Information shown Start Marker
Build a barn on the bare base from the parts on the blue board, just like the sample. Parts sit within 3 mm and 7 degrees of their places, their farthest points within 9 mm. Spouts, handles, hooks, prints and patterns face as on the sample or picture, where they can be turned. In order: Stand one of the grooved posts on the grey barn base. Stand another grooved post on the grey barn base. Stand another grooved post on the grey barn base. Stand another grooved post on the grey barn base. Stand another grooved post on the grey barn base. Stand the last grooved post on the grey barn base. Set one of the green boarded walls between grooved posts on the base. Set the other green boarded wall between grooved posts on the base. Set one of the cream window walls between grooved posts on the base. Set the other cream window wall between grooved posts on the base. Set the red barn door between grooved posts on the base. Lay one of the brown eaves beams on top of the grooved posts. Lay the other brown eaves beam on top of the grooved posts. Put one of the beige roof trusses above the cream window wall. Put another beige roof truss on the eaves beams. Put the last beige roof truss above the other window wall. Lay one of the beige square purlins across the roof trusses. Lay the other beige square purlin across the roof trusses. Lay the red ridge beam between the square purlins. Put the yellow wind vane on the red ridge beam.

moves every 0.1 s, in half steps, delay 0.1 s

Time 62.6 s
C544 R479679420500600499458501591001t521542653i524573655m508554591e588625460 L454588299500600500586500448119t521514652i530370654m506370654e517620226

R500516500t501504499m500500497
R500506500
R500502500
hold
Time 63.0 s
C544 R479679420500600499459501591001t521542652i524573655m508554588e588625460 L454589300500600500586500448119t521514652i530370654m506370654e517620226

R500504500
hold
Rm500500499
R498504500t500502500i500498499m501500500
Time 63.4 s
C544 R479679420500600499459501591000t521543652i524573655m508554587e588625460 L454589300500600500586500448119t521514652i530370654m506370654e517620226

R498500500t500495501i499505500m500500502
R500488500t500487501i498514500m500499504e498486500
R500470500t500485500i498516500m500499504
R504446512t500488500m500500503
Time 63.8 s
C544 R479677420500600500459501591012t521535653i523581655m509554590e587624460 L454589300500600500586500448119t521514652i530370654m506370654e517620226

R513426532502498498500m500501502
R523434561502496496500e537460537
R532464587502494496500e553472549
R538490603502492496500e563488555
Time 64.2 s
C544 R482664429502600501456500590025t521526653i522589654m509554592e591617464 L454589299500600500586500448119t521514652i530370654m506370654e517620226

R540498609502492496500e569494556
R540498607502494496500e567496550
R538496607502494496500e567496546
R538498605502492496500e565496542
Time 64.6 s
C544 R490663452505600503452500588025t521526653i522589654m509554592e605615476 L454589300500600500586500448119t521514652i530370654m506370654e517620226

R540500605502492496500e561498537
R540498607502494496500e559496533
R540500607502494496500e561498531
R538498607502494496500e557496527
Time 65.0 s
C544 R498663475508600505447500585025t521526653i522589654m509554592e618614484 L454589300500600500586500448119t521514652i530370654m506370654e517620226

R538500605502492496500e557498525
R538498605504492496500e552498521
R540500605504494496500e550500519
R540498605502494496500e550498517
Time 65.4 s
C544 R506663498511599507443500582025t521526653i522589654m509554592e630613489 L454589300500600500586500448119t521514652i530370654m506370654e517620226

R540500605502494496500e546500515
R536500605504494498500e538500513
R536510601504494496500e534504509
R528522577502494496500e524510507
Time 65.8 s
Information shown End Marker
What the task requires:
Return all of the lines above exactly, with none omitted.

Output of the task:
Build a barn on the bare base from the parts on the blue board, just like the sample. Parts sit within 3 mm and 7 degrees of their places, their farthest points within 9 mm. Spouts, handles, hooks, prints and patterns face as on the sample or picture, where they can be turned. In order: Stand one of the grooved posts on the grey barn base. Stand another grooved post on the grey barn base. Stand another grooved post on the grey barn base. Stand another grooved post on the grey barn base. Stand another grooved post on the grey barn base. Stand the last grooved post on the grey barn base. Set one of the green boarded walls between grooved posts on the base. Set the other green boarded wall between grooved posts on the base. Set one of the cream window walls between grooved posts on the base. Set the other cream window wall between grooved posts on the base. Set the red barn door between grooved posts on the base. Lay one of the brown eaves beams on top of the grooved posts. Lay the other brown eaves beam on top of the grooved posts. Put one of the beige roof trusses above the cream window wall. Put another beige roof truss on the eaves beams. Put the last beige roof truss above the other window wall. Lay one of the beige square purlins across the roof trusses. Lay the other beige square purlin across the roof trusses. Lay the red ridge beam between the square purlins. Put the yellow wind vane on the red ridge beam.

moves every 0.1 s, in half steps, delay 0.1 s

Time 62.6 s
C544 R479679420500600499458501591001t521542653i524573655m508554591e588625460 L454588299500600500586500448119t521514652i530370654m506370654e517620226

R500516500t501504499m500500497
R500506500
R500502500
hold
Time 63.0 s
C544 R479679420500600499459501591001t521542652i524573655m508554588e588625460 L454589300500600500586500448119t521514652i530370654m506370654e517620226

R500504500
hold
Rm500500499
R498504500t500502500i500498499m501500500
Time 63.4 s
C544 R479679420500600499459501591000t521543652i524573655m508554587e588625460 L454589300500600500586500448119t521514652i530370654m506370654e517620226

R498500500t500495501i499505500m500500502
R500488500t500487501i498514500m500499504e498486500
R500470500t500485500i498516500m500499504
R504446512t500488500m500500503
Time 63.8 s
C544 R479677420500600500459501591012t521535653i523581655m509554590e587624460 L454589300500600500586500448119t521514652i530370654m506370654e517620226

R513426532502498498500m500501502
R523434561502496496500e537460537
R532464587502494496500e553472549
R538490603502492496500e563488555
Time 64.2 s
C544 R482664429502600501456500590025t521526653i522589654m509554592e591617464 L454589299500600500586500448119t521514652i530370654m506370654e517620226

R540498609502492496500e569494556
R540498607502494496500e567496550
R538496607502494496500e567496546
R538498605502492496500e565496542
Time 64.6 s
C544 R490663452505600503452500588025t521526653i522589654m509554592e605615476 L454589300500600500586500448119t521514652i530370654m506370654e517620226

R540500605502492496500e561498537
R540498607502494496500e559496533
R540500607502494496500e561498531
R538498607502494496500e557496527
Time 65.0 s
C544 R498663475508600505447500585025t521526653i522589654m509554592e618614484 L454589300500600500586500448119t521514652i530370654m506370654e517620226

R538500605502492496500e557498525
R538498605504492496500e552498521
R540500605504494496500e550500519
R540498605502494496500e550498517
Time 65.4 s
C544 R506663498511599507443500582025t521526653i522589654m509554592e630613489 L454589300500600500586500448119t521514652i530370654m506370654e517620226

R540500605502494496500e546500515
R536500605504494498500e538500513
R536510601504494496500e534504509
R528522577502494496500e524510507
Time 65.8 s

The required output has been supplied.